What irked Leon and Butch was their brother’s sense of entitlement, as though they, the family, owed him the money because of his persecution. In the early days of his imprisonment, both Leon and Butch had reminded Raymond that he had not sent them the first penny when they were behind bars and he was not. This had led to another nasty episode that Inez had been forced to mediate.
She sat bent and unmoving in her wheelchair, with a large canvas bag in her lap. As the thoughts of Tallulah began to fade, she opened the bag and withdrew a letter from Raymond, his latest. She opened the envelope, plain and white with his swirling cursive writing all over the front, and unfolded two sheets of yellow tablet paper.
Dearest Mother:
It is becoming increasingly obvious and apparent that the cumbersome and unwieldy yes even lethargic machinations of our inequitable and dishonorable yes even corrupt judicial system have inevitably and irrevocably trained their loathsome and despicable eyes upon me.

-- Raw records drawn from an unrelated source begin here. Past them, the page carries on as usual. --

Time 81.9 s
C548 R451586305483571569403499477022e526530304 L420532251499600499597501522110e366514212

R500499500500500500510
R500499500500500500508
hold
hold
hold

Inez took a breath, then read the sentence again. Most of the words looked familiar. After years of reading with a letter in one hand and a dictionary in the other, she was amazed at how much her vocabulary had expanded.
Butch glanced back, saw the letter, shook his head, but said nothing.
However, the State of Mississippi will once again be thwarted and stymied and left in thorough and consummate degradation in its resolution to extract blood from Raymond T. Graney. For I have procured and retained the services of a young lawyer with astonishing skills, an extraordinary advocate judiciously chosen by me from the innumerable legions of barristers quite literally throwing themselves at my feet.